Nach über 30-jährigem Bestehen wurde das Israelitische Krankenhaus 1877-78 umfangreich saniert und auch organisatorisch neugestaltet. 1880 kam eine Poliklinik hinzu. Die israelitische Armenpflege fiel nun ganz weg. Im Krieg von 1870/71 und im Ersten Weltkrieg leistete das Hospital als Lazarett große Dienste. Während der letzten großen Cholera-Epidemie 1892, in der über 16.000 Hamburger erkrankten und über 8000 starben, konnte das Israelitische Krankenhaus wegen seiner Lage und Ausstattung keine Cholera-Kranken aufnehmen, versorgte aber verstärkt alle übrigen Krankheitsfälle.
1929/1930 sollte das Haus durch einen Anbau und durch einen sechsstöckigen Neubau auf dem Gelände erweitert werden. Wegen der Inflation fehlte es jedoch an Eigenkapital. Da der Hamburger Senat ein Interesse an einer Erhöhung der Krankenbetten in den privaten Krankenhäusern hatte, finanzierte er den fast 1,5 Mio. Mark teuren An-und Neubau durch einen Kredit. Nach der Erweiterung bot das Israelitische Krankenhaus nun Platz für 230 Patienten.
Die nationalsozialistische Machtübernahme 1933 brachte unmittelbar einschneidende Veränderungen für die jüdische Bevölkerung und auch für das Israelitische Krankenhaus. Schon 1933 durften die jüdischen Ärzte keine Privatpatienten mehr versorgen und das Israelitische Krankenhaus durfte Krankenpfleger und Krankenschwestern nicht mehr ausbilden. Viele Ärzte verließen unter den wachsenden Repressalien Deutschland und wanderten nach Schweden, England oder die USA aus. Nach der Reichspogromnacht 1938 wurde allen jüdischen Ärzten vollständig die Approbation entzogen.
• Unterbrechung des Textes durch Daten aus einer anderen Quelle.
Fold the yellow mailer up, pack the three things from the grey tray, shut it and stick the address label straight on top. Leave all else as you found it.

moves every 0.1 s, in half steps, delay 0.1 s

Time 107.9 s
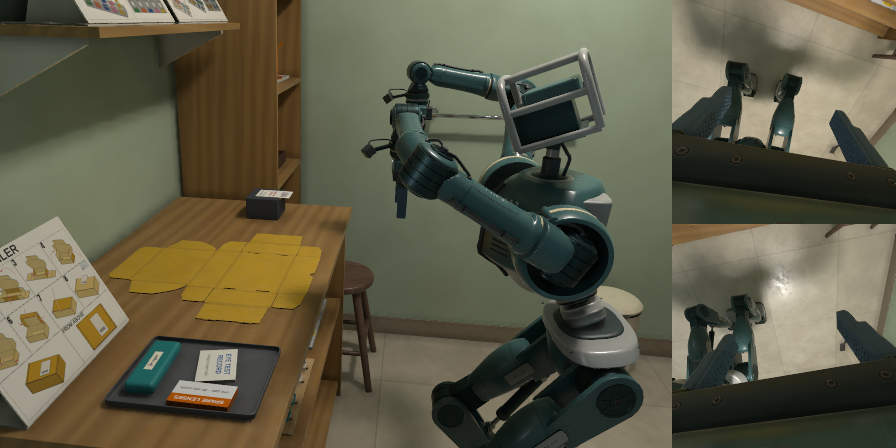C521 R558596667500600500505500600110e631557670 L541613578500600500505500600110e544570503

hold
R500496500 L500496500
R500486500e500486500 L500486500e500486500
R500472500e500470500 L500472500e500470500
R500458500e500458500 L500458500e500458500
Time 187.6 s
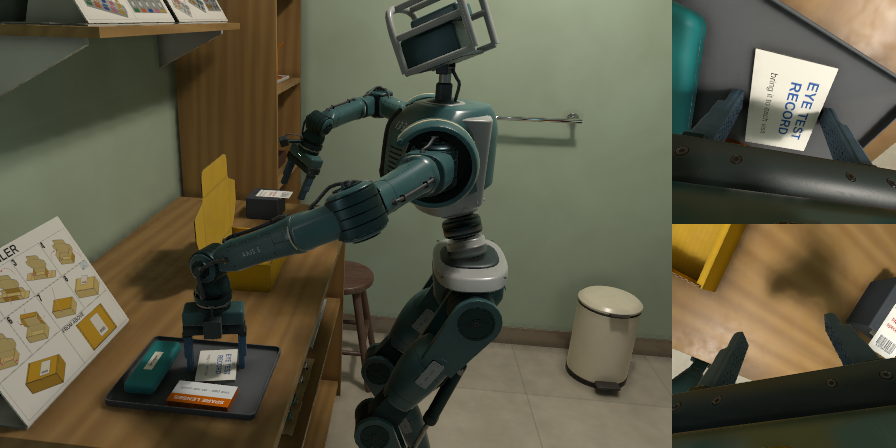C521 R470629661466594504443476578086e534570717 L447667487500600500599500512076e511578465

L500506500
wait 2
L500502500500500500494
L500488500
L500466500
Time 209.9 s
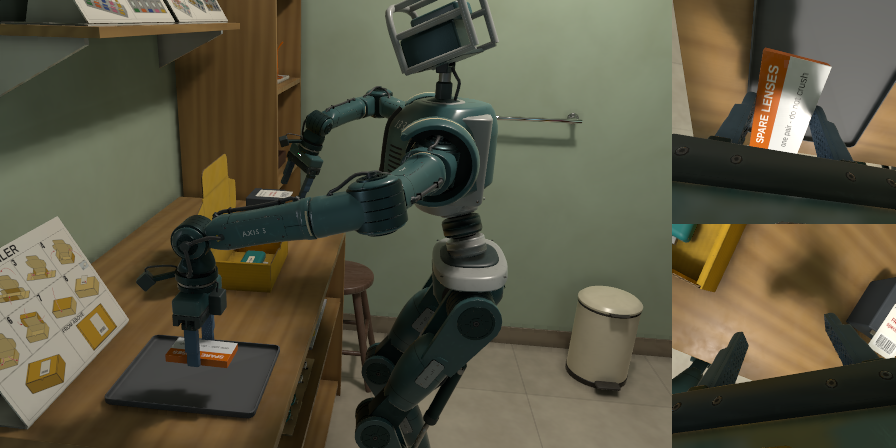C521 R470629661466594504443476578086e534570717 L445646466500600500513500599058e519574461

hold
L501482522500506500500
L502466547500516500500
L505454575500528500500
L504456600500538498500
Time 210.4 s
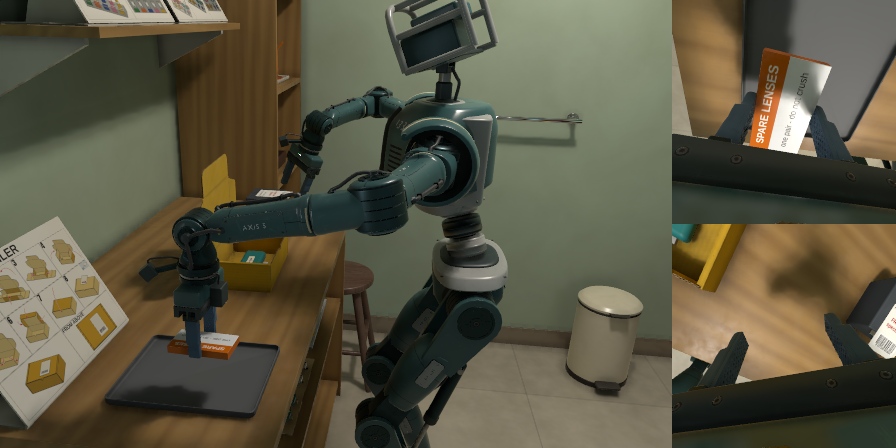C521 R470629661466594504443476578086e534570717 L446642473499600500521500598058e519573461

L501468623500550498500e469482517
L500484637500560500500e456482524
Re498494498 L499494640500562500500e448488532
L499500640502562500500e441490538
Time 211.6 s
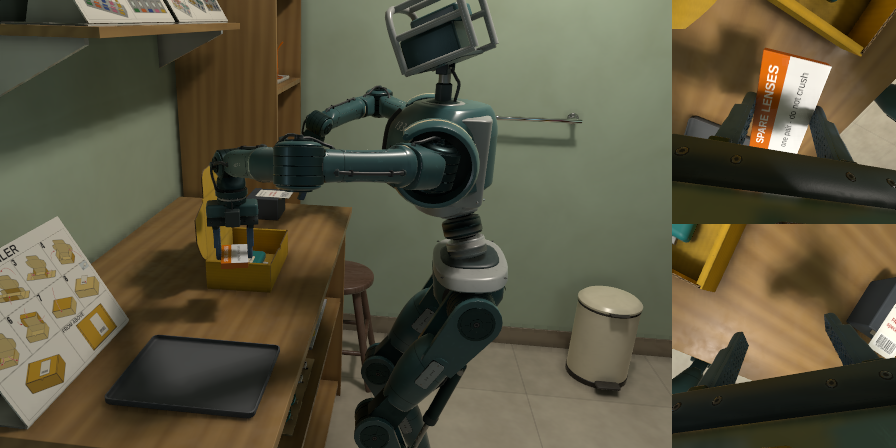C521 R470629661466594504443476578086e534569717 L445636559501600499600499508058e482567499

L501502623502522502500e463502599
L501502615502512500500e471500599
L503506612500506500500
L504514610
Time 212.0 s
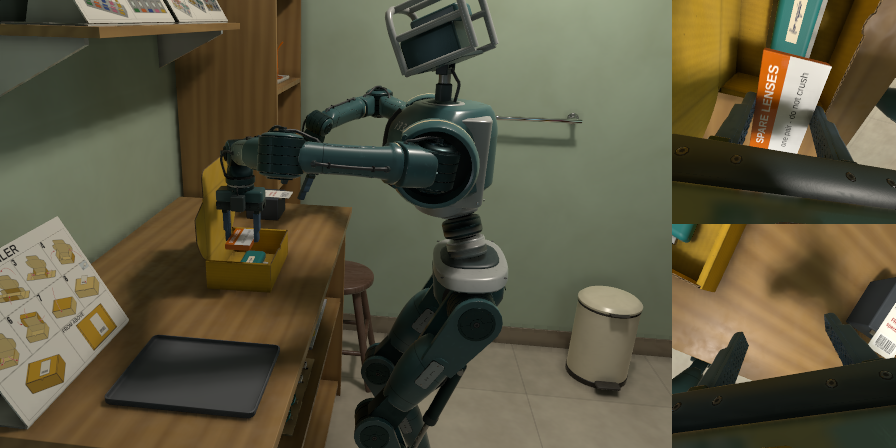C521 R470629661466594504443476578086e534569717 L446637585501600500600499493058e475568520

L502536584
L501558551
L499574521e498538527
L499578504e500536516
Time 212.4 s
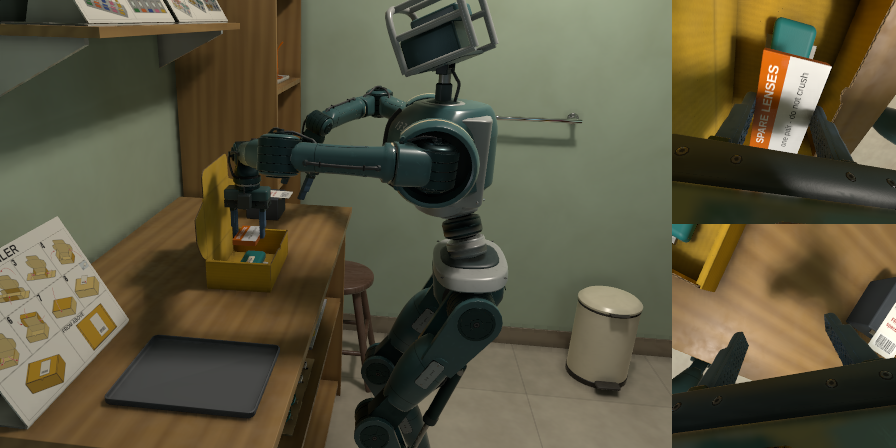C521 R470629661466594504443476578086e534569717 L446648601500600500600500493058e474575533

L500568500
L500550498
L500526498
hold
Bald hatte das Krankenhaus fast nur noch jüdische Patienten, da die nicht-jüdischen Kranken mehr und mehr fernblieben. Wegen sinkender Patientenzahlen, Personalproblemen und höherer Kosten geriet das Israelische Krankenhaus in finanzielle Schieflage und konnte schließlich die Raten für den staatlichen Kredit nicht mehr zahlen. Zur Schuldentilgung musste die jüdische Gemeinde das Grundstück und die meisten Gebäude an die Stadt Hamburg abtreten. Der Altbau aus dem Jahr 1843 sollte als Israelitisches Krankenhaus weiterbetrieben werden, doch bei Kriegsbeginn 1939 wurde das Gebäude von der Heeresleitung beschlagnahmt, um hier ein Lazarett einzurichten.